Y luego, la frase que retumba como dinamita política: “Yo le dije a Hugo que aún no nos habían pagado el anticipo (…) entonces él me dijo que le ayudara con mil millones (…) pero que no podía ser menos de mil porque él tenía que ir donde Karen y decirle, mire acá hay 600”.

“Acá hay 600”. Seiscientos millones que, según el relato, iban destinados a cumplir un “compromiso” que nunca se concretó porque el escándalo explotó antes. Tapia asegura que no entregó ningún dinero. Pero el solo hecho de que mencione cifras, supuestos acuerdos y presiones deja una sombra imposible de ignorar.

Desde la otra orilla, Abudinen ha rechazado tajantemente las acusaciones. Su defensa afirmó: “Se trata de declaraciones falsas de Emilio Tapia, a quien ella no conoce y tampoco le gustaría conocer. Tampoco conoce a quien en esos fragmentos aparece mencionado como Hugo Buitrago. Se trata de afirmaciones que hacen parte de la misma infamia que se ha querido construir en su contra”.

Lo cierto es que, mientras la exministra no ha sido vinculada penalmente y los entes de control la absolvieron administrativamente, la Fiscalía incluso impuso una medida cautelar sobre un apartamento de su propiedad. Y aunque no hay cargos formales por estos nuevos señalamientos, la duda pública ya volvió a instalarse.

Tapia, el mismo que fue protagonista del carrusel de la contratación en Bogotá, ahora actúa como delator.

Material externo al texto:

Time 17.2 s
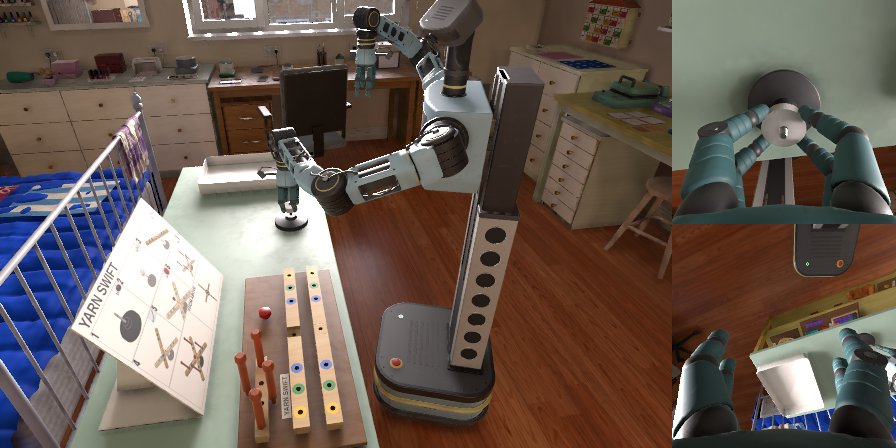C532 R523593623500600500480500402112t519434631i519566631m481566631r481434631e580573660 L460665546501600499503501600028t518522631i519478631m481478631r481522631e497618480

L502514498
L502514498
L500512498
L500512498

Pero su palabra, manchada por antecedentes, no es precisamente la más confiable. Sin embargo, sus declaraciones son tan específicas que resultan políticamente devastadoras. En un intento por no hundirse solo, decidió salpicar. Y al hacerlo, dejó flotando una pregunta incómoda: ¿estamos ante la confesión de un corrupto desesperado o ante el destape tardío de una red que aún no ha sido completamente expuesta?

Cinco años después, el fantasma de Centros Poblados no solo sigue vivo, sino que ahora habla. Y lo hace con nombres propios, cifras concretas y una frase que ya quedó grabada en la memoria colectiva: “mire acá hay 600”.